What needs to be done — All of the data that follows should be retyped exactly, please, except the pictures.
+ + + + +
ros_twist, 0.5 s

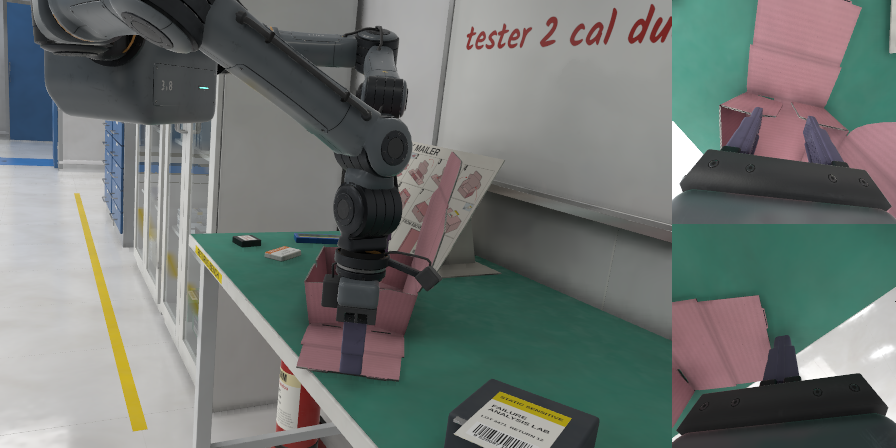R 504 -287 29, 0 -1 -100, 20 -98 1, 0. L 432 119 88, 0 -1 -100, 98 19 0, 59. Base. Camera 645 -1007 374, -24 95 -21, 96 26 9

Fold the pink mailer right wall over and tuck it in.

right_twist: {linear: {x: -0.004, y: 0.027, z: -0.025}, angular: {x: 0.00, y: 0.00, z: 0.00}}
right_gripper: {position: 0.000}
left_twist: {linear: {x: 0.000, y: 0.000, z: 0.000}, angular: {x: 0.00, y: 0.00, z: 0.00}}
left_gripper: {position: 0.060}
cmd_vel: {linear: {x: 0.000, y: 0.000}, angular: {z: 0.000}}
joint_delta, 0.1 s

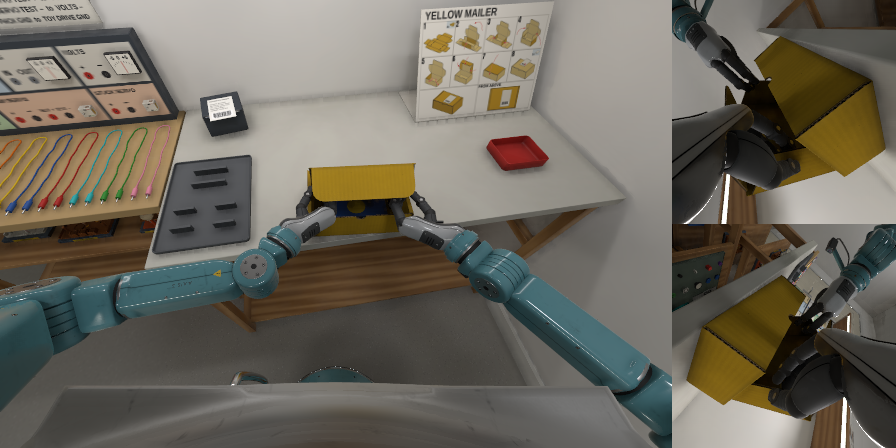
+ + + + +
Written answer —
ros_twist, 0.5 s

R 504 -287 29, 0 -1 -100, 20 -98 1, 0. L 432 119 88, 0 -1 -100, 98 19 0, 59. Base. Camera 645 -1007 374, -24 95 -21, 96 26 9

Fold the pink mailer right wall over and tuck it in.

right_twist: {linear: {x: -0.004, y: 0.027, z: -0.025}, angular: {x: 0.00, y: 0.00, z: 0.00}}
right_gripper: {position: 0.000}
left_twist: {linear: {x: 0.000, y: 0.000, z: 0.000}, angular: {x: 0.00, y: 0.00, z: 0.00}}
left_gripper: {position: 0.060}
cmd_vel: {linear: {x: 0.000, y: 0.000}, angular: {z: 0.000}}
joint_delta, 0.1 s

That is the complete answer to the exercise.